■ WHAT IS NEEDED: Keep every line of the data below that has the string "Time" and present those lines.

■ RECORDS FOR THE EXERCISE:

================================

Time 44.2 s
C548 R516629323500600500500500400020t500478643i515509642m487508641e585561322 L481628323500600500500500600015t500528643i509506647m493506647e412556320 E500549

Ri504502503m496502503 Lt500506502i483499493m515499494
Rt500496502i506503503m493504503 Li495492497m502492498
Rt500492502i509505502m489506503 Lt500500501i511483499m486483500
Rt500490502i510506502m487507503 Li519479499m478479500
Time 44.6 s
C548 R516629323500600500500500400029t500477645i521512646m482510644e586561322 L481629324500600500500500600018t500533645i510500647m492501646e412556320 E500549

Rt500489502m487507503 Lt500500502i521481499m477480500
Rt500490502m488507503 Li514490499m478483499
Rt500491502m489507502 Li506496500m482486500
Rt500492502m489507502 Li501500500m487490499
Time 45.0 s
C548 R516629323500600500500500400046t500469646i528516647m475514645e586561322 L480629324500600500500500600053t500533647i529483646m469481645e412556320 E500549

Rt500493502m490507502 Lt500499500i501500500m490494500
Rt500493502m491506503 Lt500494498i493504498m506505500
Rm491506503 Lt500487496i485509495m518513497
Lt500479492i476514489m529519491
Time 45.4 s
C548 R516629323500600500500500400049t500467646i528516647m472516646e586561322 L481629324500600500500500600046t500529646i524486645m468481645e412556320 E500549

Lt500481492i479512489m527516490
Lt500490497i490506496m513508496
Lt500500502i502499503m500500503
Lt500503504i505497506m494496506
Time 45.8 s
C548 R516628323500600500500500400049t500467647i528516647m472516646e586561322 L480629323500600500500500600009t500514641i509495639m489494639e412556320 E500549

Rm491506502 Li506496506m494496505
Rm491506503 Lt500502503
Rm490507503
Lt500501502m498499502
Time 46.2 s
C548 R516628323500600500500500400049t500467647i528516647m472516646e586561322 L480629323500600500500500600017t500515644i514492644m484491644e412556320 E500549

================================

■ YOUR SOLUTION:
Time 44.2 s
Time 44.6 s
Time 45.0 s
Time 45.4 s
Time 45.8 s
Time 46.2 s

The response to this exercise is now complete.